Enjoy this article from Daily Mail:
“A Long Island mom has been accused of selling the properties bequeathed to her daughter in order to fund a lavish lifestyle, including buying expensive cars and a Hamptons mansion.
Elizabeth Marcus was left the huge portfolio by her father, real-estate investor Alan J Marcus, when he died in 1994.
But according to a case in Bronx Surrogate’s Court, mom Geraldine Lettieri has been frittering it away.
Elizabeth claims in court papers that her mom is ‘irrational, self-involved, and solely motivated by money and greed’ and only married her dad for the money.
Lettieri, formerly a Queens schoolteacher, and Alan Marcus through a singles ad in New York magazine in the summer of 1983, when he was 51 and she was 34.
She was pregnant by November, and they married the following spring.
But their relationship lasted just five years, and the couple divorced because Lettieri refused to sleep with her husband after having Elizabeth, according to documents filed by the daughter.
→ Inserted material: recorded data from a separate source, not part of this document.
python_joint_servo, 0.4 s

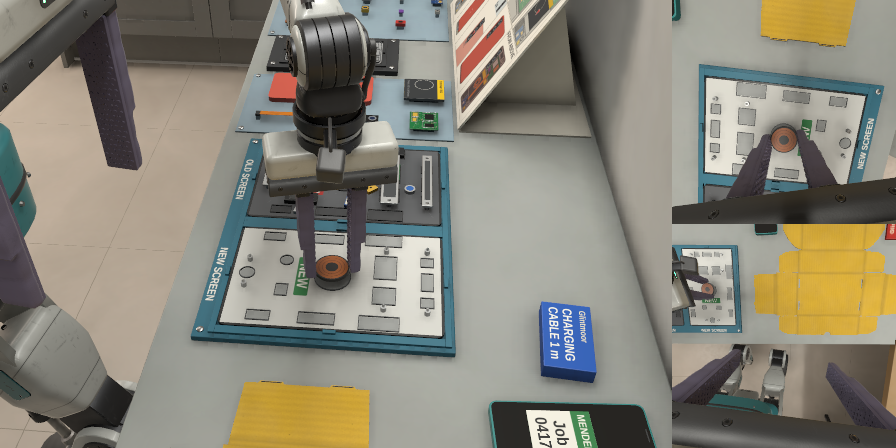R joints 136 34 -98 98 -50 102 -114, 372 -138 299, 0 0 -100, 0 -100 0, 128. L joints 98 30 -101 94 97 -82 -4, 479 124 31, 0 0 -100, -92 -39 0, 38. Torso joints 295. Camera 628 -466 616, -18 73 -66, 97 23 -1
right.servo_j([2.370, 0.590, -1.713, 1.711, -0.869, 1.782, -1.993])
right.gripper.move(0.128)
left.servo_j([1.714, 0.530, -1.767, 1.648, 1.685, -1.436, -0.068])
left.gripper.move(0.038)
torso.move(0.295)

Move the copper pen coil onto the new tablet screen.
Alan Marcus passed away five years after that, and said in his will that he wanted his $30 million estate to be split between Elizabeth and her half-sister, Pamela.
He demanded that Lettieri get ‘no portion of my estate… either directly or indirectly.’
Elizabeth’s trusts was overseen by Citibank as she was just nine, but in 2003 – after nine years of fighting – Lettieri gained control of the holdings.
Since then, Elizabeth alleges, Lettieri has sold seven co-ops at 201 E. 15th St. in Manhattan, and an 87-unit apartment building in Sheepshead Bay, Brooklyn.
The Brooklyn building sold for $13 million. The Manhattan co-op apartments sell for up to $1 million each.
She has spent the money on ‘several failing investment corporations,’ a BMW 325i, a Mini Cooper convertible and a $5.92 million mansion next to Gwyneth Paltrow’s pad in Amagansett in East Hampton, the suit claims.
Elizabeth alleges that Lettieri forced her to maintain a shared bank account and was ‘outraged’ when – aged 30 – the daughter decided to open her own.
She says Lettieri also opened her mail and attempted to impersonate her on more than one occasion in order to access her cash.
Lettieri used some of the money to buy Elizabeth an apartment on East 72nd Street but kept it under her own name to keep control over her daughter, leaving the girl in fear of homelessness, the suit claims.
Lettieri denies the claims, calling them ‘absurd’ and saying that many of the properties in the portfolio were ‘losers’ that had cost more than they brought in.
The Brooklyn apartment building lost a ‘huge’ amount every month, she claimed in court papers.
And the Manhattan apartments ‘ran heavy monthly deficits from the first day they went into the trust,’ because they were rent-stabilized, she claims.
‘Far from the sinister spin the petition seeks to put on events, the truth is the trustee held the trust afloat,’ she said.”